Busy Beaver is decorating a Christmas tree, but he has some strange preferences for what colors to use.
Consider a coloring of the vertices of a tree, using two colors: red and green.
In a coloring, call a connected component of green vertices cool if at most two red vertices are adjacent to that component. For a tree $t$, let $f(t)$ be the maximum number of cool components in any coloring of $t$.

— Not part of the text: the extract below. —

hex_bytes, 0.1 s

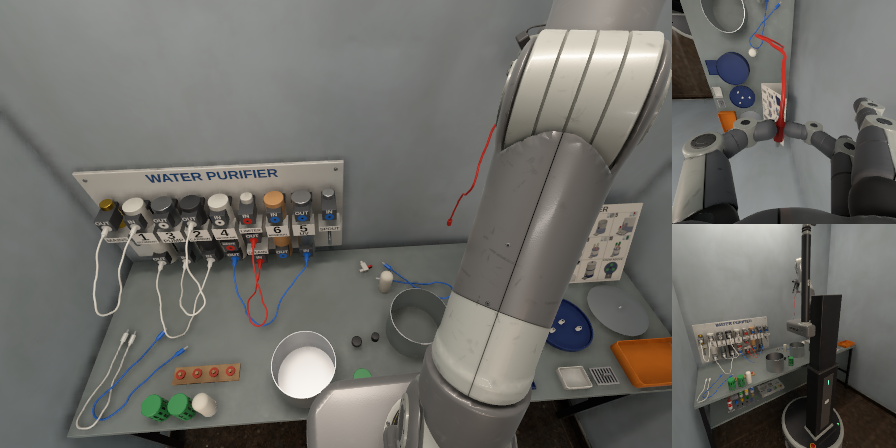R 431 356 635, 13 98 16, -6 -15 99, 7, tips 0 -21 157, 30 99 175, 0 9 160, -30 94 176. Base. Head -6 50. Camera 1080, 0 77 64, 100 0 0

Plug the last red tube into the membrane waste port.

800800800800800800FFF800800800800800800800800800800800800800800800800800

There is a tree $t$, initially only containing a single vertex, denoted vertex $1$. Perform $N$ queries; in the $i^{\text{th}}$ query, add a leaf vertex by attaching it to vertex $a_i$. There are two types of test cases, depending on a variable $X \in \{0, 1\}$:
- If $X = 0$, output $f(t)$ after all queries are completed.
- If $X = 1$, output $f(t)$ after each query.
Input
There are multiple test cases. The input file begins with $T$ and $X$ ($1 \le T \le 4\cdot 10^4$, $X \in \{0, 1\}$), the number of test cases and the test type respectively.
The first line of each test case contains an integer $N$ ($1 \le N \le 2 \cdot 10^5$).
The second line contains $N$ integers $a_1, \dots, a_N$ ($1 \le a_i \le i$).
It is guaranteed that the sum of $N$ over all test cases does not exceed $4 \cdot 10^5$.
Output
If $X = 0$, then for each test case, output $f(t)$ for the final tree on a single line.
If $X = 1$, then for each test case, output $N$ lines, the $i^{\text{th}}$ line being the value of $f(t)$ after the $i^{\text{th}}$ query.
Subtasks
- ($25$ points) $X = 0$.
- ($30$ points) Each $a_i$ is chosen uniformly at random from $[1, i]$.
- ($45$ points) No additional constraints.
Examples
Input 1
2 0 4 1 2 3 3 8 1 2 3 2 3 6 5 7
Output 1
3 5
Input 2
2 1 4 1 2 3 3 8 1 2 3 2 3 6 5 7
Output 2
1 2 2 3 1 2 2 3 4 4 4 5
Note
Sample Explanation 1
For the first test case, we can color vertices $1$, $2$, $4$, and $5$ green (note that there are $N + 1 = 5$ vertices since there is already a vertex in the beginning). Then $\{1, 2\}$, $\{4\}$, and $\{5\}$ are cool components.
For the second test case, we can color vertices $1$, $4$, $5$, $6$, $8$, and $9$ green. Then $\{1\}$, $\{4\}$, $\{5, 8\}$, $\{6\}$, and $\{9\}$ are cool components.
Sample Explanation 2
This sample has the same trees as the first one, but is of type $X = 1$.